Le point critique : les statuts#
Les statuts d'une filiale ne doivent pas être pensés comme ceux d'une société isolée. Ils doivent être compatibles avec la logique de groupe. Nous faisons particulièrement attention à :
- la définition de l'objet social ;
- les pouvoirs du dirigeant ;
- les décisions réservées à l'associé ou aux associés ;
- les règles d'agrément si l'entrée de nouveaux actionnaires est envisagée ;
- les conventions réglementées ou règles internes de validation ;
- les modalités de cession, de sortie ou de transformation future.
Le conseil de l'Expert-Comptable
L'erreur classique consiste à créer une filiale "vite" avec des statuts génériques, puis à découvrir six mois plus tard qu'ils bloquent une levée, une réorganisation ou une nomination de dirigeant. Une filiale se pense dès le départ comme un outil de groupe, pas comme un simple extrait Kbis supplémentaire.
4. Fiscalité de la filiale : ce que vous pouvez optimiser, et ce qu'il ne faut surtout pas fantasmer#
La fiscalité est souvent la première motivation affichée. C'est légitime. Mais il faut rester précis.
1. La filiale est, en principe, un contribuable autonome#
Par défaut, la filiale calcule son propre résultat fiscal et paie son propre IS. Ses pertes restent chez elle. Ses bénéfices aussi. Cela signifie qu'une création de filiale peut avoir un effet de cloisonnement utile... mais aussi ralentir certaines compensations de résultats si aucun régime de groupe n'est mis en place.
2. Le régime mère-fille : puissant, mais sous conditions#
Lorsque la société mère détient les titres de la filiale dans les conditions requises, le régime mère-fille peut permettre une remontée de dividendes avec une quasi-exonération à l'IS, sous réserve d'une quote-part de frais et charges de 5 % prévue par l'article 216 du CGI.
Concrètement, cela change tout dans les groupes rentables :
- la filiale peut distribuer ;
- la société mère récupère du cash ;
- la friction fiscale est très fortement réduite par rapport à une distribution à une personne physique.
Mais attention :
- ce régime ne transforme pas un groupe mal structuré en bon groupe ;
- il suppose de respecter les conditions du dispositif ;
- il ne dispense ni des conventions intra-groupe, ni d'une vraie logique économique.
3. L'intégration fiscale : un levier avancé#
L'article 223 A du CGI prévoit, sous conditions, la possibilité pour une société mère de se constituer seule redevable de l'IS du groupe lorsqu'elle détient 95 % au moins du capital des sociétés intégrées de manière continue au cours de l'exercice.
Dans les bons dossiers, l'intégration fiscale peut permettre :
- de compenser plus efficacement pertes et profits au niveau du groupe ;
- de simplifier certaines lectures de résultat consolidé fiscal ;
- de piloter différemment la trajectoire d'investissement.
Mais là encore, ce n'est pas automatique.
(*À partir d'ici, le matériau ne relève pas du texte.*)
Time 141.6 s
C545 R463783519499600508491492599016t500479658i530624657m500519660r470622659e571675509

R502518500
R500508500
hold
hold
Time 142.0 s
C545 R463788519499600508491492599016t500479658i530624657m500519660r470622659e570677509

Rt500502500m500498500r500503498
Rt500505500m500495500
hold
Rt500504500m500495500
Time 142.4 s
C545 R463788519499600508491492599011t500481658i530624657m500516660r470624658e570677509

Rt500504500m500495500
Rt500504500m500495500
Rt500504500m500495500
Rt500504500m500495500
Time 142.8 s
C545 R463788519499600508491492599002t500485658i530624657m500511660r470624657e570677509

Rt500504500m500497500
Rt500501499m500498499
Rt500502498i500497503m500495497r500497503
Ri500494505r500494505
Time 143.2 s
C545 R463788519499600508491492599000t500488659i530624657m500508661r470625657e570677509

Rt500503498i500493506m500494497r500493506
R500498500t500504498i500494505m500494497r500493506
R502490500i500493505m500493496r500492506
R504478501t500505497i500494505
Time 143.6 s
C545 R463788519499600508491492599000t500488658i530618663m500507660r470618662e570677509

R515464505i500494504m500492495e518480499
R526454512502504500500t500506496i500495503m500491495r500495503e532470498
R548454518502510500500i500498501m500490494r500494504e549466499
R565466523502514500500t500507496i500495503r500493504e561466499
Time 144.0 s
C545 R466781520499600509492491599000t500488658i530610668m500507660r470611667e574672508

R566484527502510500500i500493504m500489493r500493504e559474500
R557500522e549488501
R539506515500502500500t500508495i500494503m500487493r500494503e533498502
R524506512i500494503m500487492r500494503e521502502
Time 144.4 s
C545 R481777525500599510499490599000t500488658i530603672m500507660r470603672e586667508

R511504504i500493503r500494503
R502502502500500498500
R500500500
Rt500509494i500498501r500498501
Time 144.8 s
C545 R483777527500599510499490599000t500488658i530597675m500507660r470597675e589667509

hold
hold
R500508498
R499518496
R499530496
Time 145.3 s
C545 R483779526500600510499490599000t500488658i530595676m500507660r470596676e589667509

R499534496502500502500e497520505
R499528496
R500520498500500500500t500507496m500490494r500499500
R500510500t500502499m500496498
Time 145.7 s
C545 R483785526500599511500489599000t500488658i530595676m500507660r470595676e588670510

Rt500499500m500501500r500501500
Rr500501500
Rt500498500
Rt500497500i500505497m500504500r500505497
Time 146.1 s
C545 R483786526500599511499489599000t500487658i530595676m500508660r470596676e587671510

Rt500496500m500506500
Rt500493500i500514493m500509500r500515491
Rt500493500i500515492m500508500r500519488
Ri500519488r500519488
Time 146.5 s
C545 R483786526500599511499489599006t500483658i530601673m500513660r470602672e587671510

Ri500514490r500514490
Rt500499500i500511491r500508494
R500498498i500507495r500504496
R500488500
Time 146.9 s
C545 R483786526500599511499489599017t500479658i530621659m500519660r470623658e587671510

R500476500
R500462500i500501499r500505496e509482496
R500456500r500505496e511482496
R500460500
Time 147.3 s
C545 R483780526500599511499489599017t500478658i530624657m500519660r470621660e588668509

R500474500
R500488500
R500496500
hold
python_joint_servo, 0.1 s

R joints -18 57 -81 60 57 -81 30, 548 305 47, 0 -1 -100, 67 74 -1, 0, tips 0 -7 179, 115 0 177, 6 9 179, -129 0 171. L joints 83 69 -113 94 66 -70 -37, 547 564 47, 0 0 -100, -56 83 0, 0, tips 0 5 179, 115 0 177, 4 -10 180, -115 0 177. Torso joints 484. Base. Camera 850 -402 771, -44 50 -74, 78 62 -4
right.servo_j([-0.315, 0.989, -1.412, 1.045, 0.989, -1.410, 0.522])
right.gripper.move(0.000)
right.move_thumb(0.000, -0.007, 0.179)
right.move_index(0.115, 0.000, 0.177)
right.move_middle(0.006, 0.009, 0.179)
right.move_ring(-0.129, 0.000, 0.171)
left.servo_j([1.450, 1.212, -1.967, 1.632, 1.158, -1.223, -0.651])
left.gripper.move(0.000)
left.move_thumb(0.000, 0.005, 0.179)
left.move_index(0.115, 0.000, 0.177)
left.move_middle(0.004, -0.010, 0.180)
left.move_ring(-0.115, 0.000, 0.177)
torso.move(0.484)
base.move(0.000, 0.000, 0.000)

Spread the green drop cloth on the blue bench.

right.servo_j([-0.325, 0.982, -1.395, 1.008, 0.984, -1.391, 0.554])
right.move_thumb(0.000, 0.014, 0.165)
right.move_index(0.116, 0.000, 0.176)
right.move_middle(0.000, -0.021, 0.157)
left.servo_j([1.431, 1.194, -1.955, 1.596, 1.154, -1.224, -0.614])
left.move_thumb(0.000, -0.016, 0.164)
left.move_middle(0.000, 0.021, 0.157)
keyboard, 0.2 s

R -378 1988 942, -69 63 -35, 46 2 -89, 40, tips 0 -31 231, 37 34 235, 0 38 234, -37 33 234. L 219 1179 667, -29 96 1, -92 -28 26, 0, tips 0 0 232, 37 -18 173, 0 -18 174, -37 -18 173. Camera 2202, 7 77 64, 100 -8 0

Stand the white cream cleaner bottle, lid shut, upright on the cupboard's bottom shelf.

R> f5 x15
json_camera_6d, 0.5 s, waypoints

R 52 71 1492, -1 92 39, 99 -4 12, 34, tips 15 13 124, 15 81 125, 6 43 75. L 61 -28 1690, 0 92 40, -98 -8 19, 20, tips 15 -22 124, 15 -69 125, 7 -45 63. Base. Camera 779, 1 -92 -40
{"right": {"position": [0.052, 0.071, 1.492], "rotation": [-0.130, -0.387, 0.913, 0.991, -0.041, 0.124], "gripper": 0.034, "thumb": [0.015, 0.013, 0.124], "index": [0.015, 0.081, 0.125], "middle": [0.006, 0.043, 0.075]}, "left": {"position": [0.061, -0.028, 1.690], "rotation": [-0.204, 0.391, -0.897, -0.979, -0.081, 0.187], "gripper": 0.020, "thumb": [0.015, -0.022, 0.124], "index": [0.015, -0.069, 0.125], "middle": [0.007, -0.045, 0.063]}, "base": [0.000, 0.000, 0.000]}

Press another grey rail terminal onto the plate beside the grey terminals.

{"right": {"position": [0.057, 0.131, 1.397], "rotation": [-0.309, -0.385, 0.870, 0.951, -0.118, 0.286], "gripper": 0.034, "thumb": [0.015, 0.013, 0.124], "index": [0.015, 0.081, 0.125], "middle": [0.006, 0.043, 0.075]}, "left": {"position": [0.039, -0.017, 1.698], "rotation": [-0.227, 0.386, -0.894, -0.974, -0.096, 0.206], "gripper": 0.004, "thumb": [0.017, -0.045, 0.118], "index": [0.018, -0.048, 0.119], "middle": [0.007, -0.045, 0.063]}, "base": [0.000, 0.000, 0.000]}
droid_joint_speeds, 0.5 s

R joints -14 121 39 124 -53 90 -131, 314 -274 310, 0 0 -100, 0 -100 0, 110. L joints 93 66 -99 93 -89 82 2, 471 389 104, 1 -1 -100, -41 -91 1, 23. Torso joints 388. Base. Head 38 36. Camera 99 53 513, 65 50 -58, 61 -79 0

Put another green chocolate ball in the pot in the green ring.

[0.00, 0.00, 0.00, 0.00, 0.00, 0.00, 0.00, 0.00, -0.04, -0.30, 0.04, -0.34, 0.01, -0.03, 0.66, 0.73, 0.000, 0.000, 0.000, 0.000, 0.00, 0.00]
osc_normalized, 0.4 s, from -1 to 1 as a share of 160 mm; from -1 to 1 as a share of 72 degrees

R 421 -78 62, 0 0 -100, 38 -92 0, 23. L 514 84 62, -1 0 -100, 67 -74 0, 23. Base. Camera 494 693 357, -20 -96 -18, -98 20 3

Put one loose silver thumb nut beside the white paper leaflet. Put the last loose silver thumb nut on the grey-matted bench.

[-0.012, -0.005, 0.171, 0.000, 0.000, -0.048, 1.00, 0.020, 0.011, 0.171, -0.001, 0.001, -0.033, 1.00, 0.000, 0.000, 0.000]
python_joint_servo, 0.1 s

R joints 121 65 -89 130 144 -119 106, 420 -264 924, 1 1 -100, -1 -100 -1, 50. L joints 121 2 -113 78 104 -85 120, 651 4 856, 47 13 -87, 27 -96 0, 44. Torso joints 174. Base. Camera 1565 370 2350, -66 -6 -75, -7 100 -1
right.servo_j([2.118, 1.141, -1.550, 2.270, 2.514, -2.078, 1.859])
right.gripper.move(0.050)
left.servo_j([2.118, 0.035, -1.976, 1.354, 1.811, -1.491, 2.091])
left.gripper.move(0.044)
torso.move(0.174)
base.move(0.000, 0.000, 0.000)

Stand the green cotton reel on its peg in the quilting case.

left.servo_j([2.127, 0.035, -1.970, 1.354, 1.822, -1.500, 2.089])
Il faut vérifier :
- le périmètre ;
- le calendrier ;
- les exercices comptables ;
- la qualité des conventions et de la documentation.
4. Le groupe TVA : une option à regarder en 2026#
Le groupe TVA peut intéresser certains ensembles de sociétés ayant des liens financiers, économiques et organisationnels étroits. Il ne convient pas à tous les groupes, mais il peut réduire certaines frictions sur les flux intra-groupe taxables à la TVA.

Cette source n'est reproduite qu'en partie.